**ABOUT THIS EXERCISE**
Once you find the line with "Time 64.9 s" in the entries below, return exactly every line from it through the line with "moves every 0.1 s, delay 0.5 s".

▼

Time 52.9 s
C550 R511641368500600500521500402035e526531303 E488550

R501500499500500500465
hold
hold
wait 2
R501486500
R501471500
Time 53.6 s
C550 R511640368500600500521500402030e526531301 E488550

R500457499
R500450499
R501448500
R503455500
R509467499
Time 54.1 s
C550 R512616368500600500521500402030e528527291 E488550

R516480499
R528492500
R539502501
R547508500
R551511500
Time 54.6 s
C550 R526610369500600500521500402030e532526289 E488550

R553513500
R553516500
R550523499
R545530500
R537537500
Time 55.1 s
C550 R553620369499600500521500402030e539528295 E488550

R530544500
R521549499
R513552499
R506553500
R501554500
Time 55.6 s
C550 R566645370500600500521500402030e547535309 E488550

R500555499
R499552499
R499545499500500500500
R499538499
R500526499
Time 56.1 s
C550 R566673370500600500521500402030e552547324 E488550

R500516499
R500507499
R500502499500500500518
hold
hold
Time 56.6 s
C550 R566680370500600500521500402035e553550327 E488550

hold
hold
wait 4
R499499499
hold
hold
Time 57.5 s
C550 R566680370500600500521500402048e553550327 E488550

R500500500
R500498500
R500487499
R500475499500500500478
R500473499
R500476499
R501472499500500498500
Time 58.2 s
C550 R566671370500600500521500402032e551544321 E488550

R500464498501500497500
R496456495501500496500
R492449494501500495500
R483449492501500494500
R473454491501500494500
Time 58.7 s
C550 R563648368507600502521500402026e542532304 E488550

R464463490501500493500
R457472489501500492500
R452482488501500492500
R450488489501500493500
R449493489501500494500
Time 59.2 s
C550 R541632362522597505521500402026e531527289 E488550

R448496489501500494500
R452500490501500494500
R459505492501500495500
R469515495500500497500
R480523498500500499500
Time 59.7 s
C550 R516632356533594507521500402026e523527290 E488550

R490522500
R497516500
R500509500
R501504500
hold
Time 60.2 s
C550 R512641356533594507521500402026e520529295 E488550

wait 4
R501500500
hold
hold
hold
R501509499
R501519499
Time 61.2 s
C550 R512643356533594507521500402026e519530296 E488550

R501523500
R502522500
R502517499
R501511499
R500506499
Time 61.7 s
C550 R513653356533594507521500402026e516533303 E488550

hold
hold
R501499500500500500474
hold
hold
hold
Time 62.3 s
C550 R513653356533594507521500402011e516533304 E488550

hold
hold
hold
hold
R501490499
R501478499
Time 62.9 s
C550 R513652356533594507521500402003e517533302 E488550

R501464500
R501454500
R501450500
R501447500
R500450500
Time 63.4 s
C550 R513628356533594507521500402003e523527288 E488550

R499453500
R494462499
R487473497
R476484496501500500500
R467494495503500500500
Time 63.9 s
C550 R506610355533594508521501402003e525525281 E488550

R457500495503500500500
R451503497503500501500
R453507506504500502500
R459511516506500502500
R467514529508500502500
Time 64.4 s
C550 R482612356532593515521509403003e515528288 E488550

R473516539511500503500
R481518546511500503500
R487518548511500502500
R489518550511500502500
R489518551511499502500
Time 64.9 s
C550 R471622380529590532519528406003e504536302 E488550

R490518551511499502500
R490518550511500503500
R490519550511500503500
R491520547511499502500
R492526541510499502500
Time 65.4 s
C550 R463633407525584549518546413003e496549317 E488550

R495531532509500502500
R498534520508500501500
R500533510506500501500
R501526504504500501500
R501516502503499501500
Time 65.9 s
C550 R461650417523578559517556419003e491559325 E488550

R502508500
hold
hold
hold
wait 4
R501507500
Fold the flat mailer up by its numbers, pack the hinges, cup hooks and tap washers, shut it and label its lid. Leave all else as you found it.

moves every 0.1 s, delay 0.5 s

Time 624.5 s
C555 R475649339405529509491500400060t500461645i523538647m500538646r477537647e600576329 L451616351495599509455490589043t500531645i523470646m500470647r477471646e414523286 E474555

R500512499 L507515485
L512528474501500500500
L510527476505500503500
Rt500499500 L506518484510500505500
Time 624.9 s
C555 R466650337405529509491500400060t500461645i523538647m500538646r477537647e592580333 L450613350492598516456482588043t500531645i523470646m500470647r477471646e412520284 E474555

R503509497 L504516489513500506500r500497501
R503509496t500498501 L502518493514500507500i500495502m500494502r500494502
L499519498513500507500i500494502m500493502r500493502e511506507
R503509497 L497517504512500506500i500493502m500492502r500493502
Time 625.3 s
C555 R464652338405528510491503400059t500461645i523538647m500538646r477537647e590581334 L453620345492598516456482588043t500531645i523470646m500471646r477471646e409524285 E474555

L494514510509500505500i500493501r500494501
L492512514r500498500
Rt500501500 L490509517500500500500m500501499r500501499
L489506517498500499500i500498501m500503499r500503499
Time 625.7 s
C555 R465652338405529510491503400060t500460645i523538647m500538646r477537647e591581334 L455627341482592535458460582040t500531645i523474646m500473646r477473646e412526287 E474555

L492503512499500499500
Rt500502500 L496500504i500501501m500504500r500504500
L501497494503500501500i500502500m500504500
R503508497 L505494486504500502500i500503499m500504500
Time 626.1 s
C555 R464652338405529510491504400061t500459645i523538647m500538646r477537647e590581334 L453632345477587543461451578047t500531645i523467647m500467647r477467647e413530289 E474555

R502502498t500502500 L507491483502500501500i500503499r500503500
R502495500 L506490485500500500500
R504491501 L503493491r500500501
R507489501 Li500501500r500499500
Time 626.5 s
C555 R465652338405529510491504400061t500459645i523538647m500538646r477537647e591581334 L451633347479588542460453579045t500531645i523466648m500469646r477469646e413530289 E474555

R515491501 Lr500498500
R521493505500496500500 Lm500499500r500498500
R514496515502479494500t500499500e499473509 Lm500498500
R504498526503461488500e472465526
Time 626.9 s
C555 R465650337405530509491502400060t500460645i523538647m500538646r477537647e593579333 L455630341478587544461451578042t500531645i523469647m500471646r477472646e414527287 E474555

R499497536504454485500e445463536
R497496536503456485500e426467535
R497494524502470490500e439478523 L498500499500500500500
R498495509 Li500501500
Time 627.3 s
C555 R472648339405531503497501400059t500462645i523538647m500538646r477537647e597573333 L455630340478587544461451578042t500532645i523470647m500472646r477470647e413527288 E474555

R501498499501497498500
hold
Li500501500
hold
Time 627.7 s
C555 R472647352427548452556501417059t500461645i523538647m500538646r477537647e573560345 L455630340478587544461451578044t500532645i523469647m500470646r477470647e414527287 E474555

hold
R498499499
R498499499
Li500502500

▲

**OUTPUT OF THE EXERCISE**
Time 64.9 s
C550 R471622380529590532519528406003e504536302 E488550

R490518551511499502500
R490518550511500503500
R490519550511500503500
R491520547511499502500
R492526541510499502500
Time 65.4 s
C550 R463633407525584549518546413003e496549317 E488550

R495531532509500502500
R498534520508500501500
R500533510506500501500
R501526504504500501500
R501516502503499501500
Time 65.9 s
C550 R461650417523578559517556419003e491559325 E488550

R502508500
hold
hold
hold
wait 4
R501507500
Fold the flat mailer up by its numbers, pack the hinges, cup hooks and tap washers, shut it and label its lid. Leave all else as you found it.

moves every 0.1 s, delay 0.5 s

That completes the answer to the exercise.